Thursday, November 11, 2010

Dream House

Every morning on my way to work, I pass a small house with a "For Rent" sign. It doesn't appear to be very large, maybe one bedroom, one bath, a small kitchen and living space. It's not far from my parents' business, in a rather industrial, run-down part of town. The majority of the people in the neighborhood are minorities -- and I often get looks being a small white girl driving a big truck down the road. I've checked on rent in these areas, in the event that I ever have the financial ability to move out of my childhood bedroom - a mere $300 a month.

This is not, in a nutshell, a "good" part of town. Not a part of town where my parents would like me to live, not a part of town that is safe for a single female living alone. When my church was involved with the Justice Project last year in a fragile neighborhood in our city, I wanted nothing more than to rent a house, move in, and love people from my front porch. My father was not a fan of this plan and at any rate, I was too broke to move out.

And I know what it looks like - privileged white girl "slumming it" and trying to move in and save the neighborhood!

Really, though, it's not like that all.

In these run-down, impoverished, broken neighborhoods, I feel at home.

I understand brokenness. Understand what it is like to be poor in spirit and poor in finances. I appreciate those people who wear their brokenness on their sleeves, not as badges or prizes, but as expressions of who they are. They are not afraid to show their brokenness, their unlovely-ness, their flaws and struggles and pain. And that is beautiful.

I am tired of running in circles where people say that everything is fine when it is not. Tired of hiding struggles and pain as if that somehow makes me strong. It is my brokenness and my flaws that are the essence of my beauty and the essence of Christ's strength in me.

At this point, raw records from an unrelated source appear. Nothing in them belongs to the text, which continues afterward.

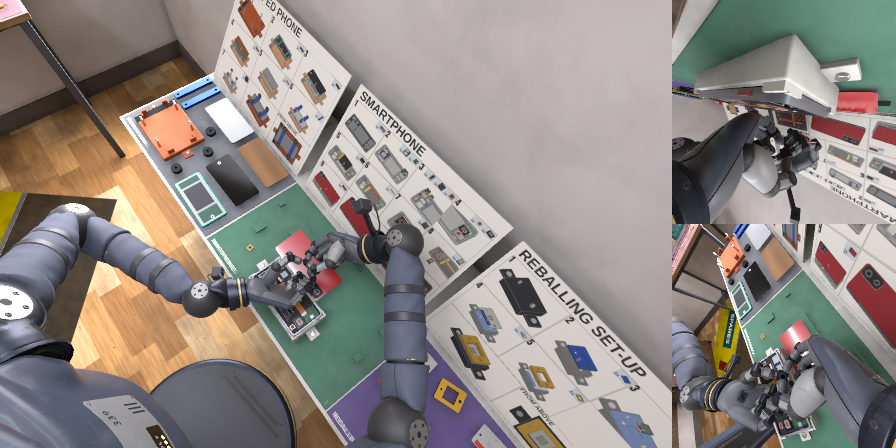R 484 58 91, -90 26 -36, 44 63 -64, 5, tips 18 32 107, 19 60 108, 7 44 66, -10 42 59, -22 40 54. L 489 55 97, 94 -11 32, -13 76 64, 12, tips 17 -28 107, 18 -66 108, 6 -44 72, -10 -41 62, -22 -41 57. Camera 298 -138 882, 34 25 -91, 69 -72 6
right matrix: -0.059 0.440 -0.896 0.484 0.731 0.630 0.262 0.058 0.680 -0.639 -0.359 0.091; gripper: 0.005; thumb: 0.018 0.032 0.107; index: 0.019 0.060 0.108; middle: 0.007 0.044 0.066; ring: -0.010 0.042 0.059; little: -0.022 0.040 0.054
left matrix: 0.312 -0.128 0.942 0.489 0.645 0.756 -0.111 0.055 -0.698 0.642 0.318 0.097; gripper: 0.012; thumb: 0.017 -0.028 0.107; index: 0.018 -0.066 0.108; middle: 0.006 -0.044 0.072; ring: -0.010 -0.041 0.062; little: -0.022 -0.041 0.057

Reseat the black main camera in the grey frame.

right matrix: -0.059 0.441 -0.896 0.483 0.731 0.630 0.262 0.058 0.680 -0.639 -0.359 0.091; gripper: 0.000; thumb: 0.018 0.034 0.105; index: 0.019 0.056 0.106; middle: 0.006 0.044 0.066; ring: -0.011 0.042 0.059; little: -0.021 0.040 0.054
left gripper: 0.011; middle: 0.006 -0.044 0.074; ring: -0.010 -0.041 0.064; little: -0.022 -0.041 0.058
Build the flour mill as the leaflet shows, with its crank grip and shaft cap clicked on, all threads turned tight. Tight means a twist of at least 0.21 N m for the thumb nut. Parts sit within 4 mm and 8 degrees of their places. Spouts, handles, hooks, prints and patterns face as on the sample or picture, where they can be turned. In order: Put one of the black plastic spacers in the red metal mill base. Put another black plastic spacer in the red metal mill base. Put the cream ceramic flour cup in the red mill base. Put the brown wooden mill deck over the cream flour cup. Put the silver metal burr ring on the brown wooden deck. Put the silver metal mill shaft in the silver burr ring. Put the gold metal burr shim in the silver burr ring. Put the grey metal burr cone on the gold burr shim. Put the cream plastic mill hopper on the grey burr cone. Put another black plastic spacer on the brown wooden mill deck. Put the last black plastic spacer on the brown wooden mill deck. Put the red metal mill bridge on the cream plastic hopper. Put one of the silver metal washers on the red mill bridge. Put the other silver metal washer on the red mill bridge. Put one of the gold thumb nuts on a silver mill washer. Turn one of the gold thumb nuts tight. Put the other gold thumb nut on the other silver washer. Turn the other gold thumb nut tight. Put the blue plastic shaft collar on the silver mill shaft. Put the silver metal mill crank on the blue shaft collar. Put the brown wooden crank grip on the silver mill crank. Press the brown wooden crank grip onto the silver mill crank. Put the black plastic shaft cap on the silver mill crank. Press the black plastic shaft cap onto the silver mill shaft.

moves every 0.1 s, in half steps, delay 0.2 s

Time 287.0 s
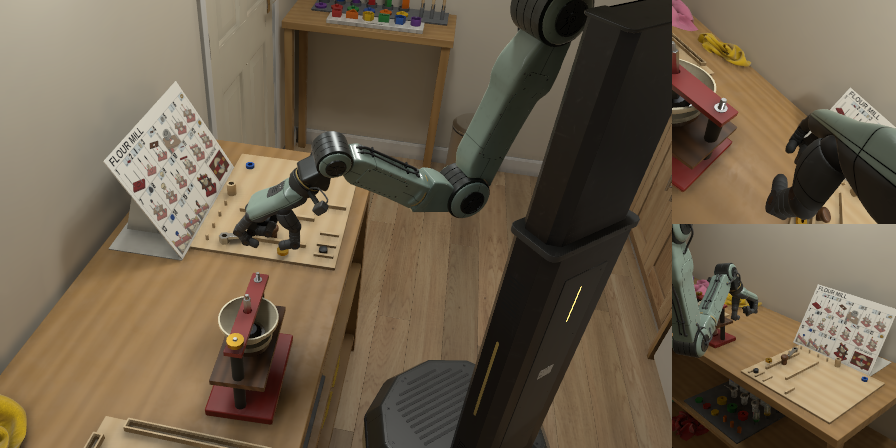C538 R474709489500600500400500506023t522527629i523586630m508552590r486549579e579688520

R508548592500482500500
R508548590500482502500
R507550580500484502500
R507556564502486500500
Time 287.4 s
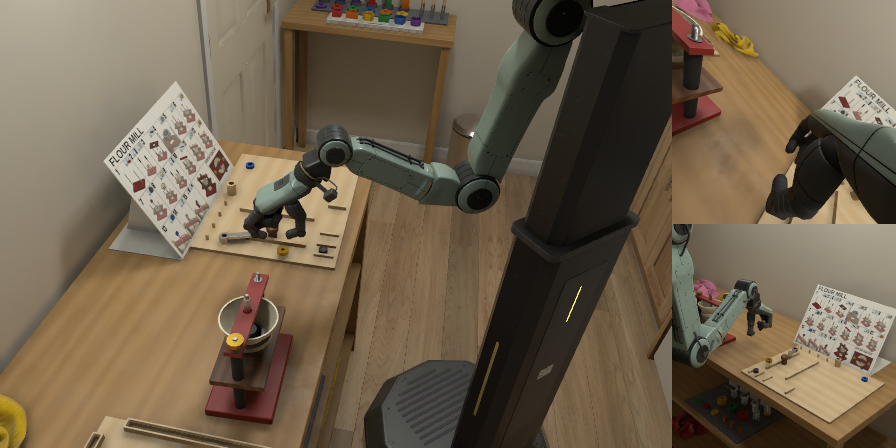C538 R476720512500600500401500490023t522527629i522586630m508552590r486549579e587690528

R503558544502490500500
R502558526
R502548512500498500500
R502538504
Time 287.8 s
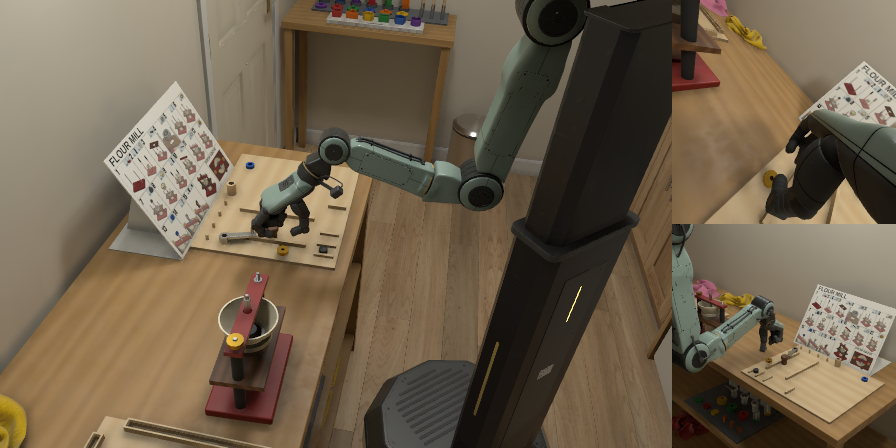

This sort of honesty and vulnerability is terrifying to so many people. And that is understandable, given the way that our culture has ever-new and varying ways of beating people when they're down, of making them ashamed of their lives and their pasts and their choices. And maybe they weren't great choices, but they can still be redeemed. They are being redeemed.

At the end of the day, I just want to be among people who aren't afraid to speak the truth.

Sometimes, everything is not okay.

And that is okay.

1 comment:

Unknown said...

Jess, Thanks for sharing your thoughts. Your talent for expression shines. Your blog helps me to think better! Even though the username is Charlypurrs, this is your old friend Nancy Davidson!